Connecticut AG Announces Court Order Blocking Solar Wolf From Doing Business in Connecticut Until It Responds to Consumer Protection Investigation
The Connecticut AG and the Connecticut Department of Consumer Protection Commissioner announced an “investigation into and enforcement against unfair and deceptive practices” of the solar company Solar Wolf Energy, Inc., relating to alleged “failures to complete or even begin promised residential work” and the company’s failure to return deposits paid by the customers. After the company failed to respond to an investigative demand, the AG obtained a court order “blocking Solar Wolf from selling, advertising, offering, or marketing goods or services in Connecticut until it obtains permission from the court.” A copy of the AG’s press release is available here.
Juul Labs Enters $438.5 Million Settlement Over Allegedly Misleading Advertising
E-cigarette manufacturer Juul Labs entered a $438.5 million settlement with 33 states and Puerto Rico relating to the promotion of its products that were allegedly targeted at minors.
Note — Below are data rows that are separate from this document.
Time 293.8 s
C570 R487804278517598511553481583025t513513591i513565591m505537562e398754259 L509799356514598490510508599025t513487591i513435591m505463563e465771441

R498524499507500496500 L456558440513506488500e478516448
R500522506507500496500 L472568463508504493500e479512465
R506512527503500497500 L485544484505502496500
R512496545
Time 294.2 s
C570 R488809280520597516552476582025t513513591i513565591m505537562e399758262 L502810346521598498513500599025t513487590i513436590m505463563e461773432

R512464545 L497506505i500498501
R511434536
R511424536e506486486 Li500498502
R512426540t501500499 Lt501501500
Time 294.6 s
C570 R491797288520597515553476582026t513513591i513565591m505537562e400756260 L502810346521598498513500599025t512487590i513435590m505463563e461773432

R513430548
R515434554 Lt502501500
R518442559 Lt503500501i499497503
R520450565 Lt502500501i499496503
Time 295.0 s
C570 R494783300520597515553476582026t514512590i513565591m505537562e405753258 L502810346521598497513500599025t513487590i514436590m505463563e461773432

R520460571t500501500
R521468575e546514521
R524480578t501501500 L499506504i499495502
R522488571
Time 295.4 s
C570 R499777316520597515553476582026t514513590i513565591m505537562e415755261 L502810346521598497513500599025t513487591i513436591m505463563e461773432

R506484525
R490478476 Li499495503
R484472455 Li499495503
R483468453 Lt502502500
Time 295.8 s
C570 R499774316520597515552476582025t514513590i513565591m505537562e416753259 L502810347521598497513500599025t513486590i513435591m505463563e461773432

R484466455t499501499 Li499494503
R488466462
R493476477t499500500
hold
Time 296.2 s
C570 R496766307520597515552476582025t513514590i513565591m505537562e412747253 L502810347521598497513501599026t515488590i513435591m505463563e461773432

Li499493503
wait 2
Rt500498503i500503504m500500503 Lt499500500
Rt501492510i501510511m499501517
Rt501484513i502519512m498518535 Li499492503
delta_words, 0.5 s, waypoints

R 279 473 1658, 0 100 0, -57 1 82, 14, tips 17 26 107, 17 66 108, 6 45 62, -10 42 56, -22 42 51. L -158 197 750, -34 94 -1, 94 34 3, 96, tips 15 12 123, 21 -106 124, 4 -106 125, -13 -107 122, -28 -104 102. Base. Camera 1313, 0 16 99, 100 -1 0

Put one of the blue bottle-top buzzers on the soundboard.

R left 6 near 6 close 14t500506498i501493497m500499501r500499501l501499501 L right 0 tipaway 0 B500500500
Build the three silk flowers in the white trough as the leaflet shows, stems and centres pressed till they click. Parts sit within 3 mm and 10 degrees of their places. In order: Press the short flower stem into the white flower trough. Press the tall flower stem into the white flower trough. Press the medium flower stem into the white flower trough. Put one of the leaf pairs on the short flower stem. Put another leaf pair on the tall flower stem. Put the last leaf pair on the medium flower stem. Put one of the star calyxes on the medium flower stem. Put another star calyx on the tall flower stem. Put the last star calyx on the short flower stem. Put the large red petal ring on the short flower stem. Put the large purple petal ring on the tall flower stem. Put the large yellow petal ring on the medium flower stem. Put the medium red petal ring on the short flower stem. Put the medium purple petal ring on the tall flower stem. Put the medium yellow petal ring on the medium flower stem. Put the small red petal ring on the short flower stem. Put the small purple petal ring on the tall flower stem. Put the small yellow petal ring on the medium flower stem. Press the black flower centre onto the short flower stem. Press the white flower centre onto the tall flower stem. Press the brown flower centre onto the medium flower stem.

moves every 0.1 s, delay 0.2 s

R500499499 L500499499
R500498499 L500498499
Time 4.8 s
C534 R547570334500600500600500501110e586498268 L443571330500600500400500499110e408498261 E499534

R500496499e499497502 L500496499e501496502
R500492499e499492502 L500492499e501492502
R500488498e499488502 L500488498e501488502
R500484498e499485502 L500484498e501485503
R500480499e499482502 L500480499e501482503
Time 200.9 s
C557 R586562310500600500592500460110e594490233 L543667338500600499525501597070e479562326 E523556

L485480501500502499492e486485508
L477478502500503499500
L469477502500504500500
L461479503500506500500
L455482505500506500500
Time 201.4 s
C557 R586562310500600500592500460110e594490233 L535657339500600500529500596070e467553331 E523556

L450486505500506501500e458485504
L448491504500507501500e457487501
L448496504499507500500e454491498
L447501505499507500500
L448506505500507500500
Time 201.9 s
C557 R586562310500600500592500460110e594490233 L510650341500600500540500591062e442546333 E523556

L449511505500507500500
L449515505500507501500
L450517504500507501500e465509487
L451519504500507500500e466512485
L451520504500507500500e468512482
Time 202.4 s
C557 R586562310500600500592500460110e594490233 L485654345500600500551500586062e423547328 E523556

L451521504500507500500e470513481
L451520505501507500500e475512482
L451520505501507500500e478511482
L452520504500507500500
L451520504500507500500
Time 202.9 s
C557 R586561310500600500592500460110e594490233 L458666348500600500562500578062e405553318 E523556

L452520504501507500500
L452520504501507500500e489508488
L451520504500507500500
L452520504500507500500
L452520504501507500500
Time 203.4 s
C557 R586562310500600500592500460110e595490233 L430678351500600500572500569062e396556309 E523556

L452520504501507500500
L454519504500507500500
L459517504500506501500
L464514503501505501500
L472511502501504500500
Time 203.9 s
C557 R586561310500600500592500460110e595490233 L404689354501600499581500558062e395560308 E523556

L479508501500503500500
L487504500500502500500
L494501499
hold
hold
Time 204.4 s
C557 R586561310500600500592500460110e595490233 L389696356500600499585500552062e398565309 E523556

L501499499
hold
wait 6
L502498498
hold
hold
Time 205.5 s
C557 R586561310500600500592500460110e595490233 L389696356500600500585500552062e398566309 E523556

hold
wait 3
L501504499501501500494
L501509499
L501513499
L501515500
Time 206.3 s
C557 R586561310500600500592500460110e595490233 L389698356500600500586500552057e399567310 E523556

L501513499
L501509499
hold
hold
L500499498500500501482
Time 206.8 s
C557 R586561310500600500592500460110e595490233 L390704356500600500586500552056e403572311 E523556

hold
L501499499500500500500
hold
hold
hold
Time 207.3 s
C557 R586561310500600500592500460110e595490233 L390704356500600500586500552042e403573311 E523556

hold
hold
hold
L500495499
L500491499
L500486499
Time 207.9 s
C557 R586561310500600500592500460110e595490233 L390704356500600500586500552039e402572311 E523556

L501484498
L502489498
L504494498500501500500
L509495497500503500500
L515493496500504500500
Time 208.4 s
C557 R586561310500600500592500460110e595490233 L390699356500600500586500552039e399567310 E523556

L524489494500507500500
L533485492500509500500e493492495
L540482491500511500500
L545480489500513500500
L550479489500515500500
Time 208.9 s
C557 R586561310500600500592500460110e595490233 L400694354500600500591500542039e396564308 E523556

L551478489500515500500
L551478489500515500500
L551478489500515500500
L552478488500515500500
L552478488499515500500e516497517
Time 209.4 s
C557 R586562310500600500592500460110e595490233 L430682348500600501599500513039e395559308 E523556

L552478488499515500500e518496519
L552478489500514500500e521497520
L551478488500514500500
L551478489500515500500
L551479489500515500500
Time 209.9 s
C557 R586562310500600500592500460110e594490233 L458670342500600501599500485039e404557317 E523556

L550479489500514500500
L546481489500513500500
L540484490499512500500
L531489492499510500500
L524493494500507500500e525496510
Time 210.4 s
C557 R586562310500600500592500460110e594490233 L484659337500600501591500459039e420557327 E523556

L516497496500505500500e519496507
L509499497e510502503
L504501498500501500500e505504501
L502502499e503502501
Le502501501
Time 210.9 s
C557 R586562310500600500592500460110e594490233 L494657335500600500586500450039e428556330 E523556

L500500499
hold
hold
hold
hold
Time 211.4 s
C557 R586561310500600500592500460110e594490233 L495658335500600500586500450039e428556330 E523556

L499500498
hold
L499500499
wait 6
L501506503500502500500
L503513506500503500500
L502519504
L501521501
The AGs alleged that Juul used a variety of marketing tactics to target minors, including using a “sleek design that could be easily concealed,” selling flavors known to appeal to younger consumers, modifying the composition of its product to make the vapor less harsh on new, or young, users, and using age verification strategies it knew would be ineffective. More generally, the AGs alleged that Juul improperly implied that its products had lower nicotine content than they actually did and misrepresented that its product was a smoking cessation device without FDA approval for such a claim.
The settlement documents were not finalized at the time the AGs announced the settlement. In addition to agreeing to refrain from a range of marketing tactics, Juul agreed to pay $438.5 million over six to 10 years. The longer the payment period the company opts to take, the higher the settlement amount will be. The maximum settlement amount is $476.6 million.